Germany needs to invest in its large but worn road network. The country's major parties agree on that, but money remains an issue. Some politicians call for a toll on cars while others want only foreigners to fork out.
Germany has a road network spanning 13,000 kilometers (8,078 miles) of autobahn highways and 40,000 kilometers of main roads. The federal government plans to invest around 7 billion euros ($9.5 billion) by 2017 in building new and maintaining existing roads.
Many of them are in poor shape, according to Alexander Eisenkopf, an expert on mobility management at Zeppelin University in Friedrichshafen. "The bridges pose significant problems," he said. "Many of them have had to be partially or fully closed, and major repair work on the others while still in operation is highly difficult. The municipalities also have enormous investment problems."
So who should pay to use the roads? That's a question many politicians are asking. Currently, only domestic and international truckers pay a road toll in Germany. It's calculated according to the distance traveled on the autobahn and major roads and applies to vehicles 12 tons and heavier.
The Christian Social Union (CSU), the Bavarian sister party to Chancellor Angela Merkel's Christian Democratic Union, has made a car roll a condition for it to join a new coalition government, which is currently being negotiated. CSU party chief Horst Seehofer, however, insists on excluding German motorists from such a toll.
"That's pure political propaganda," said Eisenkopf. "Your have to wonder what such a toll would generate if collected solely from foreigners."
But a road toll, others have said, will be a hard sell to German motorists, who already pay relatively high fuel and automobile taxes.
Even though German parliamentarians have yet to put their final stamp of approval on a car toll, experts have said a fee of some form is inevitable.

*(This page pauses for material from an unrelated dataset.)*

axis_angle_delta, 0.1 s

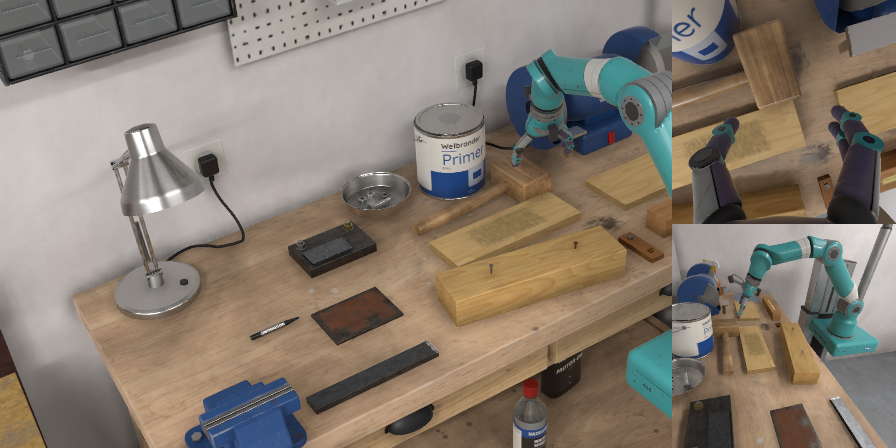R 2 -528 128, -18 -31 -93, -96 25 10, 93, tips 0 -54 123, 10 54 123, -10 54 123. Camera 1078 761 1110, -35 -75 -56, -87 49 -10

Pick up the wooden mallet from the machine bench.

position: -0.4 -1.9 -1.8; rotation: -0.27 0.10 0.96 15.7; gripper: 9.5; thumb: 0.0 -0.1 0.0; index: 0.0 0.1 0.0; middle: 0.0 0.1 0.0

Keeping operating costs low
The CSU favors a vignette model as practiced in Austria and Switzerland: There, motorists pay a set fee to use certain roads or roads for a certain period of time. Austria, for example, offers annual, bi-monthly and 10-day vignettes.

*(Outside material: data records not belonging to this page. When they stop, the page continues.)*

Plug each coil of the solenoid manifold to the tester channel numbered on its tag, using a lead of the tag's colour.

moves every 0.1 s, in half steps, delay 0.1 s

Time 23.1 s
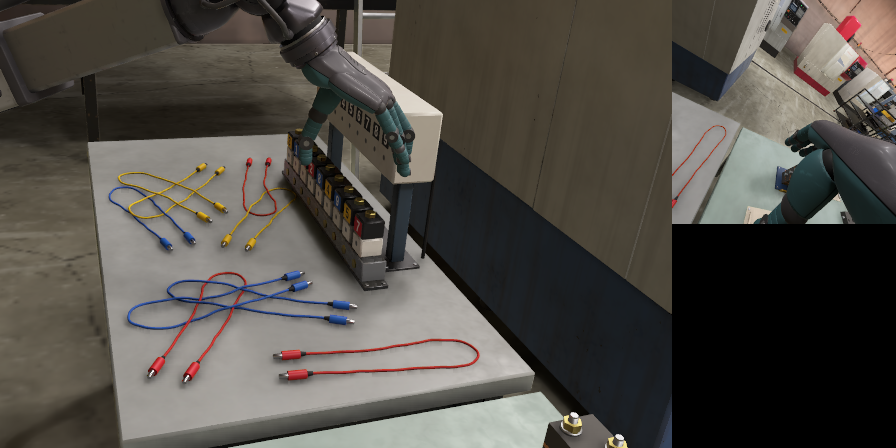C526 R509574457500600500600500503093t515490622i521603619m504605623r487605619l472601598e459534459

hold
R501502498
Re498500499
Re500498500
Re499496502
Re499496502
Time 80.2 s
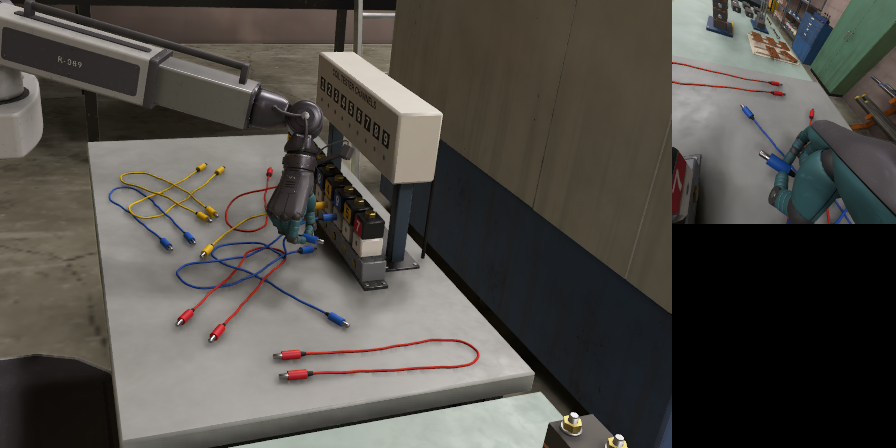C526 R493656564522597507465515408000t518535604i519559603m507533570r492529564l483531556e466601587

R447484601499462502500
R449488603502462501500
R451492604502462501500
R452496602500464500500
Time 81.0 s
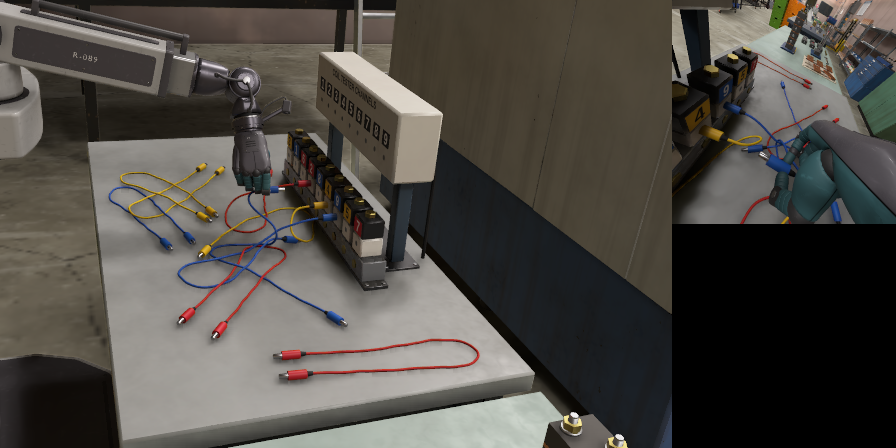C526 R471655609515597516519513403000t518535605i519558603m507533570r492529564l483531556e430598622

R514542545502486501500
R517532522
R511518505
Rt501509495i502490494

The costs to operate these systems are relatively low, according to Eberhard Rotter, transport policy spokesman of the CSU parliamentary group in Bavarian state government. "It makes no sense if we take in a billion euros from a vignette but have system costs of 800 million euros," he told DW. "The goal must be to generate more revenue to expand roads."
A distance-based toll, such as those used in France and Italy, is more costly to operate, according to Rotter. This model is technically more complex, he said, and is also more expensive for motorists to use - about 5 euros per 100 kilometers. Rotter said a one-year vignette in Germany could cost around 100 euros.
"It's clear that we can't offer a vignette to foreigners only," Rotter said. "Germans and other people living in the country would have to have a vignette, too."
This group, however, could be compensated through a lower vehicle tax, he added.
Need for German-driver revenue
It doesn't appear if the European Union intends to stand in the way of German road toll. EU Transport Commissioner Siim Kallas has said that a move like that could offer acceptable financial relief for German motorists.
Some experts, like Ralf Resch from the German automobile club ADAC, have said building and maintaining German roads requires the financial support of everyone who uses them. Foreign cars, which account for around 5 percent of traffic on German roads "would generate a maximum 262 million euros in road toll revenues," Resch told DW.
That, he added, would be just a drop in the bucket, given the more than 7 billion euros required for the upkeeps of the road network. But if the 40 million registered cars in Germany had to pay a toll without any tax relief, the two groups together could contribute 4 billion euros a year to expand and maintain the German road network.
It's crucial, however, that the additional revenue actually fund roads, experts said, given that German motorists already contribute 53 billion euros annually to state coffers through automobile, petroleum and value-added taxes. Less than one third of that revenue is spent on transportation infrastructure. The lion's share goes to social programs, such as social security payments.